L’inclinaison

Encore une incursion dans l’archipel du rêve, Encore un Christopher Priest flirtant avec l’irréalité, Encore une extension de son monde fantastique qui chaque fois réussit l’exploit de nous fasciner, et toujours ce même bonheur. L’inclinaison est un jalon de plus dans cet univers fantastique et fantasmagorique initié avec La fontaine pétrifiante. Là où fantastique et onirique se mélangent en un somptueux adjuvant, nous découvrons les tribulations du grand compositeur Alessandro Sussken, aliéné par la magie des îles.


 

inclinaison
Denoël, lunes d’encre, 2016

Issu d’une famille de musiciens, Sussken, compositeur de renom, est fasciné par les îles depuis son plus jeune âge, depuis le jour où par la fenêtre du grenier il découvrit ces trois îles qui font face à sa ville natale. Cette découverte marqua définitivement notre héros et dès le début de sa carrière, c’est en regardant la mer et en fantasmant sur les îles qu’il réussit ses oeuvres musicales. Cependant il est avant tout un continental et plus encore, natif de Glaund, pays belligérant dirigé par une junte militaire qui a établi un intraitable état de siège. C’est donc des années plus tard et alors que sa carrière bat son plein que son obsessionnelle curiosité sera enfin satisfaite grâce à une magistrale tournée de concerts, de promotion de la musique glaudienne à travers l’archipel.

Découvrir les îles sera une révélation, une parenthèse enchantée mais le retour au pays va s’avérer catastrophique…la ligne de faille qui marque définitivement sa vie : l’incroyable, l’incompréhensible défaillance du temps qui est survenue alors qu’il était absent lui a volé sa vie. Si son statut de grand compositeur n’est nullement entaché par cette distorsion du temps, impossible de réparer tout ce qui touche à sa vie privée. Et si le Alessandro s’efforce de se reconstruire une vie en Glaund, l’archipel, l’artisan de son malheur qui reste l’objet de toutes ces incompréhensions l’attire inexorablement.

Tout comme le pouvoir des îles, l’écriture de Priest est douce, lente et impitoyable, car jamais elle ne vous lâche. Depuis ses débuts Christopher Priest s’est illustré par sa plume redoutable qui sert toujours à merveille son propos. Ici, -comme dans tout l’univers de l’archipel du rêve- elle joue encore plus le jeu de la nonchalance insulaire et des voyages maritimes, allant jusqu’à se faire complètement oublier au profit de la narration. Et en artisan conteur, le grand Priest transfigure ce roman nonchalant en une aventure dramatique et tumultueuse.

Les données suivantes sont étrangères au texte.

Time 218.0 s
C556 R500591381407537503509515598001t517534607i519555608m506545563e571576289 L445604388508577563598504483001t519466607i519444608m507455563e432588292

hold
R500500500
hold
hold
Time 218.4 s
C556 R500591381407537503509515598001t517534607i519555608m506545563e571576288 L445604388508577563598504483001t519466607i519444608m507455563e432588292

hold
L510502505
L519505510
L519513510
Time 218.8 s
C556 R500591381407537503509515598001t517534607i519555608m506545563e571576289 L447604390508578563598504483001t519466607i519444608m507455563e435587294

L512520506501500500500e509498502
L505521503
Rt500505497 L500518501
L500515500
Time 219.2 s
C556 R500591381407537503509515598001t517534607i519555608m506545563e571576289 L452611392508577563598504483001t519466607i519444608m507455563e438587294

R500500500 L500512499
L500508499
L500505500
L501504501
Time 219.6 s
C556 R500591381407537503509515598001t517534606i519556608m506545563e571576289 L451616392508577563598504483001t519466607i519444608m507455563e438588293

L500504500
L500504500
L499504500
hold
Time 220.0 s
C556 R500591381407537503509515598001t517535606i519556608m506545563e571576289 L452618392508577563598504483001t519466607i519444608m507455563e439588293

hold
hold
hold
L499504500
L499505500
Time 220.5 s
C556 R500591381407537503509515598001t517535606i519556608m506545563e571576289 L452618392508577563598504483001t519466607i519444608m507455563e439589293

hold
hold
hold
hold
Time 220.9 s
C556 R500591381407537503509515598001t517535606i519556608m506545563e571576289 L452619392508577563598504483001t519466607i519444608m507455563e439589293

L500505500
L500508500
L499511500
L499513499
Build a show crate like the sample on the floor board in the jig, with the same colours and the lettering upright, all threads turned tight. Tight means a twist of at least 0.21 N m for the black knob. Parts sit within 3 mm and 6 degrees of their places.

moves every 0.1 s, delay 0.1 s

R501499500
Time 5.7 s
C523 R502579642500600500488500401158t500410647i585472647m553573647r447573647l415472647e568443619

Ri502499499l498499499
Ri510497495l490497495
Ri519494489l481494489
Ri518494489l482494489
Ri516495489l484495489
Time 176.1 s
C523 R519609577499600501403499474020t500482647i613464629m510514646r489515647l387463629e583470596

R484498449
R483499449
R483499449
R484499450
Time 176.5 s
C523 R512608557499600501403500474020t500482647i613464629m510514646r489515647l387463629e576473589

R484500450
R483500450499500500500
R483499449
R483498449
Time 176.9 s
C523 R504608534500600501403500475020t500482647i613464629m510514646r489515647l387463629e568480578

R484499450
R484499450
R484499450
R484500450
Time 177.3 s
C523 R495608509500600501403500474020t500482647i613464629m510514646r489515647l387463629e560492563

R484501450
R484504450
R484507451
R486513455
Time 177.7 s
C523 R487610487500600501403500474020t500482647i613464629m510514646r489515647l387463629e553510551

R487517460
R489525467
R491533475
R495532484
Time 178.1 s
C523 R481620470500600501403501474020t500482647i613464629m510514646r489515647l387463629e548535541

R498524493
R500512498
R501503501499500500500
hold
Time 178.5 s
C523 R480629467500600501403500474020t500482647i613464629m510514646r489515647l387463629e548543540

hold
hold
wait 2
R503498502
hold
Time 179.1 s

Voici un roman aux qualités indéniables digne de tous les textes de son auteur et qui joue la carte du fantastique bien plus que de la SF. Un roman où la réalité louvoie. Un roman qui explose les carcans du genre et qui a tout pour dérider les plus septiques lecteurs, les indifférents aux littératures fantastiques. C’est Le genre d’ouvrage qui réjouit autant les fans que les néophytes.